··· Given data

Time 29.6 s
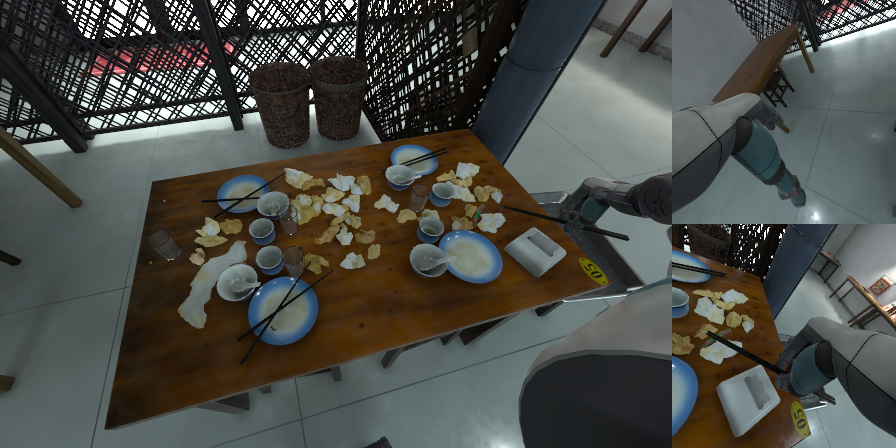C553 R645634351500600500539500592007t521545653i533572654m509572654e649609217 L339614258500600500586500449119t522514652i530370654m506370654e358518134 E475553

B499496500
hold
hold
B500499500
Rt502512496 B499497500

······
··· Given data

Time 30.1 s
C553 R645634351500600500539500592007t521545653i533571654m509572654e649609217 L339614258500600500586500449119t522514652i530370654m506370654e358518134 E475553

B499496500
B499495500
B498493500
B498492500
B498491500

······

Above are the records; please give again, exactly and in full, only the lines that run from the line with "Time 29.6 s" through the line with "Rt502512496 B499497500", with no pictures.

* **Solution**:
Time 29.6 s
C553 R645634351500600500539500592007t521545653i533572654m509572654e649609217 L339614258500600500586500449119t522514652i530370654m506370654e358518134 E475553

B499496500
hold
hold
B500499500
Rt502512496 B499497500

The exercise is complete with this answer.